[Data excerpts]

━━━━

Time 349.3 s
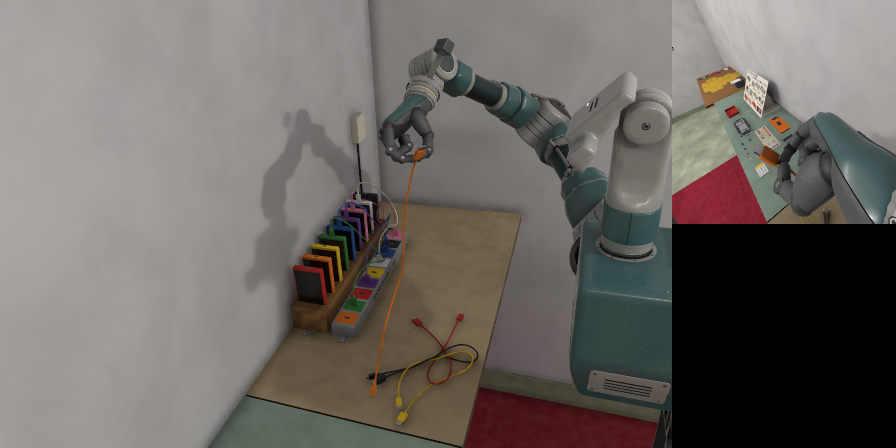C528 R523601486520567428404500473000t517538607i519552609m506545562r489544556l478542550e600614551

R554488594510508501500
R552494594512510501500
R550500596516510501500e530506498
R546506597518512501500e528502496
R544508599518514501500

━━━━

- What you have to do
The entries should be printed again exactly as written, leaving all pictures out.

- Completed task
Time 349.3 s
C528 R523601486520567428404500473000t517538607i519552609m506545562r489544556l478542550e600614551

R554488594510508501500
R552494594512510501500
R550500596516510501500e530506498
R546506597518512501500e528502496
R544508599518514501500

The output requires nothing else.